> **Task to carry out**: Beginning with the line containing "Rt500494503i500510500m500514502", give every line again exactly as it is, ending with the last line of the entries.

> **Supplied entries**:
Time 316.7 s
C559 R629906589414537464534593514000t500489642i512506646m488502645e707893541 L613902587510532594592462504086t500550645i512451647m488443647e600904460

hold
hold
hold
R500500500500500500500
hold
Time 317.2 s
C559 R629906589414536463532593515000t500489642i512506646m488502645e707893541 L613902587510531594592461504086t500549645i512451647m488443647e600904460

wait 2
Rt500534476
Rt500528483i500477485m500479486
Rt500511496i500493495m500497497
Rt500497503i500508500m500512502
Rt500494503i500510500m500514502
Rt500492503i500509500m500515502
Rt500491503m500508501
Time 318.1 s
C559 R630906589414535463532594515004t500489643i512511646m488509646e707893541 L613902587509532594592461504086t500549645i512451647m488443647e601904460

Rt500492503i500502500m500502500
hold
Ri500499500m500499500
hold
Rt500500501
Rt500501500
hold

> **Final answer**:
Rt500494503i500510500m500514502
Rt500492503i500509500m500515502
Rt500491503m500508501
Time 318.1 s
C559 R630906589414535463532594515004t500489643i512511646m488509646e707893541 L613902587509532594592461504086t500549645i512451647m488443647e601904460

Rt500492503i500502500m500502500
hold
Ri500499500m500499500
hold
Rt500500501
Rt500501500
hold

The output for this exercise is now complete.